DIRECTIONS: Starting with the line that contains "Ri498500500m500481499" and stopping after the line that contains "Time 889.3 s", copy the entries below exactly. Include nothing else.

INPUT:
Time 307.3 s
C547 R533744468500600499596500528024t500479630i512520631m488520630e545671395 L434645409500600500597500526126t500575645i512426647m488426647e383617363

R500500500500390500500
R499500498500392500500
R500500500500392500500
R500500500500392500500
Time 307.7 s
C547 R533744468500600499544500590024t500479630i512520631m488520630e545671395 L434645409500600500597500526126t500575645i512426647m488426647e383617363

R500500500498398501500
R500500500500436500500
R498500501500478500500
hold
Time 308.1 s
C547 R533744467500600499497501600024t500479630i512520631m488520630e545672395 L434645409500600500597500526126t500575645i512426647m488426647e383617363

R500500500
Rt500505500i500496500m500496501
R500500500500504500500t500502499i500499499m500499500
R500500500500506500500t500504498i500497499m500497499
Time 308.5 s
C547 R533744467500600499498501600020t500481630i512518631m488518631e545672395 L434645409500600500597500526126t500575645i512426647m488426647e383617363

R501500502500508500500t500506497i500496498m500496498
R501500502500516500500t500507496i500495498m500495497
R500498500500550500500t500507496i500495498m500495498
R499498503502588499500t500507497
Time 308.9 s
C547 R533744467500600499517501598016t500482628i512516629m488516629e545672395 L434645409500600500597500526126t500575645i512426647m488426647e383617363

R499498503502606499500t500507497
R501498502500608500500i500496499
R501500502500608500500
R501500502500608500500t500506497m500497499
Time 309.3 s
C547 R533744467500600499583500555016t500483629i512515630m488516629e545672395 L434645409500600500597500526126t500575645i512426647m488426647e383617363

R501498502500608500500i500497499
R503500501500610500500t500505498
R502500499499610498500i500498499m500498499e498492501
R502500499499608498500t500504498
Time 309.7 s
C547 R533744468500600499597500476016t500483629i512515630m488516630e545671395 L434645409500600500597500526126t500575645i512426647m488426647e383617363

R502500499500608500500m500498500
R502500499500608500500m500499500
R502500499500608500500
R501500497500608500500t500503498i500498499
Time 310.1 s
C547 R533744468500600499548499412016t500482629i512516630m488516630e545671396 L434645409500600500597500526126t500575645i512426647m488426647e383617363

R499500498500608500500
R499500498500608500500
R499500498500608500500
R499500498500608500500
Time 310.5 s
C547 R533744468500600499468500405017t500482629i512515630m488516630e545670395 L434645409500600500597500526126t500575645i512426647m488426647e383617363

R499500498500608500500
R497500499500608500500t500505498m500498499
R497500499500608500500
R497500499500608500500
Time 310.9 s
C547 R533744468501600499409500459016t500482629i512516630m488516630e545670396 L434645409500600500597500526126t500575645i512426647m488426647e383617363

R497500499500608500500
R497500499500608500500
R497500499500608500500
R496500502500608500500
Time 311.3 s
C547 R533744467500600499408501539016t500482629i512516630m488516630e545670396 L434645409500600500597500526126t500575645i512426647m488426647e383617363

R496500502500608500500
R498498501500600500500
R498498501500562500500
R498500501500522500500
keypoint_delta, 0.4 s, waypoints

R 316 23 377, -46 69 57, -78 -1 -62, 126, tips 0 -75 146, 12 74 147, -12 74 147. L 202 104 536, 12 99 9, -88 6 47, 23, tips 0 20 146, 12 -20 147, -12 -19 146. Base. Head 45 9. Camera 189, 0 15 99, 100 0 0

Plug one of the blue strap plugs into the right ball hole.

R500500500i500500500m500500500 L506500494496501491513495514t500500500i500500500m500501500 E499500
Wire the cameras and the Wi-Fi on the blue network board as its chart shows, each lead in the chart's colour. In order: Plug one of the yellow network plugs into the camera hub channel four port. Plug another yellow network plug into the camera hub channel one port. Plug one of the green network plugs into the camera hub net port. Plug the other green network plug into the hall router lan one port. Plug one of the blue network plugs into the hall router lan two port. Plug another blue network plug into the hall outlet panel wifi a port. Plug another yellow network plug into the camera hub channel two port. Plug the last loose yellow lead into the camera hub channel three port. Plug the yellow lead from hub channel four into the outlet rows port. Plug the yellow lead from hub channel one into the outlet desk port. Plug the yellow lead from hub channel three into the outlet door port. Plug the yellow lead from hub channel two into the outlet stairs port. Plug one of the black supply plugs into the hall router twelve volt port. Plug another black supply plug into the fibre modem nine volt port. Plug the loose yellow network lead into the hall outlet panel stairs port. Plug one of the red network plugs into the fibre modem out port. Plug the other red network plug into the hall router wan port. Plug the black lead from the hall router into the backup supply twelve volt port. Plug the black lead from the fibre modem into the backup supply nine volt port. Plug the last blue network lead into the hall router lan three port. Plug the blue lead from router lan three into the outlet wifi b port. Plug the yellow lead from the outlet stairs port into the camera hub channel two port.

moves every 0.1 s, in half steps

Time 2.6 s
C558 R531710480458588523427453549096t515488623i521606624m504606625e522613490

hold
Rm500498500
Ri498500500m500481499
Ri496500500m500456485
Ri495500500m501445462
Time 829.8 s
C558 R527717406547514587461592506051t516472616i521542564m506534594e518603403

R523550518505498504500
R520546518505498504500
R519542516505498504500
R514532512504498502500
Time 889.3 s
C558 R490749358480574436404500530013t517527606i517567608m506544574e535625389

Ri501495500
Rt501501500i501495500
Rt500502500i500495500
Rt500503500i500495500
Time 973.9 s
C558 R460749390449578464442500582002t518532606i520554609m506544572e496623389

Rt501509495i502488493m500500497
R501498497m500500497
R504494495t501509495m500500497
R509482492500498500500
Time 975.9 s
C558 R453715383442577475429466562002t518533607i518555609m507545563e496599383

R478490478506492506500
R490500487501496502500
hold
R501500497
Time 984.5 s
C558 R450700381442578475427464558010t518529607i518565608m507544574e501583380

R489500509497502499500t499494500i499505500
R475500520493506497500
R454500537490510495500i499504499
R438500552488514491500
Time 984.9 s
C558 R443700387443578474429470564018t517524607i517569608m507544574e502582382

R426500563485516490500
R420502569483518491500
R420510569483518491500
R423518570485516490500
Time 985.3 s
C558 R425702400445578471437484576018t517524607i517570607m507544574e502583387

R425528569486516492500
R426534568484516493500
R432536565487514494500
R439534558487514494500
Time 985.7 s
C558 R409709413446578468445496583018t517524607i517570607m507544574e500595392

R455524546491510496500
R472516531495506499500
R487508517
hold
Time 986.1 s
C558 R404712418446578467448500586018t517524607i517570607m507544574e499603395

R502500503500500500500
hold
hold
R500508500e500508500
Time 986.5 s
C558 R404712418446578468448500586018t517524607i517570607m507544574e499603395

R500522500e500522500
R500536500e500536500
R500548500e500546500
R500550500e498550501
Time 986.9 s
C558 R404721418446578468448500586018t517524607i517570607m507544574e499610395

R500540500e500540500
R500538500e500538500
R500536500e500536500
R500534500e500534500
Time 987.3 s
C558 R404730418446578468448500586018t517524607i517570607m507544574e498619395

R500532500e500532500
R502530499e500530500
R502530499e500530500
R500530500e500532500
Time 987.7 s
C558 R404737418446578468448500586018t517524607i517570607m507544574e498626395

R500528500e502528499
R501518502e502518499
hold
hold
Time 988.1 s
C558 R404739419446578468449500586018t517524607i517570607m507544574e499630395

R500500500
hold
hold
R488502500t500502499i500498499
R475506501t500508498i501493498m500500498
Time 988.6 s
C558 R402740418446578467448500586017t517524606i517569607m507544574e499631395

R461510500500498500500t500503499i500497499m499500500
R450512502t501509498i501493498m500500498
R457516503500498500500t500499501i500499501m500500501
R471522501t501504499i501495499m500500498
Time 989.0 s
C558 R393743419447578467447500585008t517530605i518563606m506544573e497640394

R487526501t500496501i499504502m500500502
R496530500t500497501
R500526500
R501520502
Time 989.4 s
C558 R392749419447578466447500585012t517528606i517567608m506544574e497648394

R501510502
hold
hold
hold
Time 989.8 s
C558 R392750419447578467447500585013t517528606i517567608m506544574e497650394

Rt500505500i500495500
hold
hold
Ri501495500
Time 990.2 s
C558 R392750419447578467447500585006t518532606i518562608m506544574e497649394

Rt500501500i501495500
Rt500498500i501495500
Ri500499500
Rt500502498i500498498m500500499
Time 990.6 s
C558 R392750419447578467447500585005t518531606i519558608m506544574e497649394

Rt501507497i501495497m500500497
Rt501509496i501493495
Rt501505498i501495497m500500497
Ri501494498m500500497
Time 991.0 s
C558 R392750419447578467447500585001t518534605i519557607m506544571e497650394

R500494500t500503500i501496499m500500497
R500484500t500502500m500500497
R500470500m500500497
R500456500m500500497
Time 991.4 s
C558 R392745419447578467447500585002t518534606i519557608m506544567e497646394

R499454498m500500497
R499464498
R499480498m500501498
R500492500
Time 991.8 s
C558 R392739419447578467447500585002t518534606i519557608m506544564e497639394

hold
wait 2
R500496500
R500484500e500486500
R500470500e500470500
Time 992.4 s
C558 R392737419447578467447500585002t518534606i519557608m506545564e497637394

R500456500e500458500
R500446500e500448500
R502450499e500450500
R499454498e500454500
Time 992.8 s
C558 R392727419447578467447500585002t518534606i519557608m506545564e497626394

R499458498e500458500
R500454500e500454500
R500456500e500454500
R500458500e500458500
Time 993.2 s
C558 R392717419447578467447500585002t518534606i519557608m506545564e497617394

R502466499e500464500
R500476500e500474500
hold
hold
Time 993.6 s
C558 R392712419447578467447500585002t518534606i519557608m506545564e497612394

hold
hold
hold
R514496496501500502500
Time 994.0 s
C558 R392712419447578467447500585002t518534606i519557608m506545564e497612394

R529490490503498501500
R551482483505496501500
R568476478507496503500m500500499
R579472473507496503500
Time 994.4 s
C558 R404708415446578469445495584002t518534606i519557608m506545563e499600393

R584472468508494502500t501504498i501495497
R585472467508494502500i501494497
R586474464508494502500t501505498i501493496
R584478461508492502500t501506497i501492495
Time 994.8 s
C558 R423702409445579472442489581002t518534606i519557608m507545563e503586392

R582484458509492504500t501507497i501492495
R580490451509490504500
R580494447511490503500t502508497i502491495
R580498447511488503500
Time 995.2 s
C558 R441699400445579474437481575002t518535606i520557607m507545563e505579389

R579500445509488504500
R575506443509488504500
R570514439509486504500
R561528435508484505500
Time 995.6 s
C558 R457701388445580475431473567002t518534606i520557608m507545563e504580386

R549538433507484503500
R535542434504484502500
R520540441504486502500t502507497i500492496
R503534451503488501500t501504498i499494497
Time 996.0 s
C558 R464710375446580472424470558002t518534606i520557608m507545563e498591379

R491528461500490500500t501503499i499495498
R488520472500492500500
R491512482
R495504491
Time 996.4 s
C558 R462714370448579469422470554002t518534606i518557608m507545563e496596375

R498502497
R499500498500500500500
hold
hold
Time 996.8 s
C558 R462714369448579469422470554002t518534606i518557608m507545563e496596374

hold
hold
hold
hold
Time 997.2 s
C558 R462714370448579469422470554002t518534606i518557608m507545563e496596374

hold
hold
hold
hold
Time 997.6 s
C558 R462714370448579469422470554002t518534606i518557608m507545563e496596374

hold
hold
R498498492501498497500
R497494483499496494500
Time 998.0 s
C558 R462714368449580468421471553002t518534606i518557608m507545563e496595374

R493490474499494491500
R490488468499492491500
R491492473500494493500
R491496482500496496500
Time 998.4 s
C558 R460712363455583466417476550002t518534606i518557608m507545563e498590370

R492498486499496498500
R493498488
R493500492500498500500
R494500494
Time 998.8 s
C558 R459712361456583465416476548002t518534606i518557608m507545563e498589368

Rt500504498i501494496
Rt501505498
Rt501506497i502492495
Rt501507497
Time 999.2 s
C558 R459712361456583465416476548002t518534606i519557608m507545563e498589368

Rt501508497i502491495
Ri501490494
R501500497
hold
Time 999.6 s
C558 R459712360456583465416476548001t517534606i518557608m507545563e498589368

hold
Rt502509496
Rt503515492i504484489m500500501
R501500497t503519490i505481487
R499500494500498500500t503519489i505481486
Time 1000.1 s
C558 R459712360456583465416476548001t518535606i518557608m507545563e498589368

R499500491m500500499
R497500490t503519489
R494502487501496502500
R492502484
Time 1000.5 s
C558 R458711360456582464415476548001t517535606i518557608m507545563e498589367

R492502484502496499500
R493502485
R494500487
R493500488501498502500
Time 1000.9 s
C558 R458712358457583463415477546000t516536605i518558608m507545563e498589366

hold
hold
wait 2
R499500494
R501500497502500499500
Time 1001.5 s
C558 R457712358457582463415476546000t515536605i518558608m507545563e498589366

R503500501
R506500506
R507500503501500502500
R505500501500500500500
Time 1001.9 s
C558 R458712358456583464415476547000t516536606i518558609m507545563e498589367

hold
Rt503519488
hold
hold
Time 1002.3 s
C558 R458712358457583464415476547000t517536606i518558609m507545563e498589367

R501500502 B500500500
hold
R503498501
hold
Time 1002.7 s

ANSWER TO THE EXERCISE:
Ri498500500m500481499
Ri496500500m500456485
Ri495500500m501445462
Time 829.8 s
C558 R527717406547514587461592506051t516472616i521542564m506534594e518603403

R523550518505498504500
R520546518505498504500
R519542516505498504500
R514532512504498502500
Time 889.3 s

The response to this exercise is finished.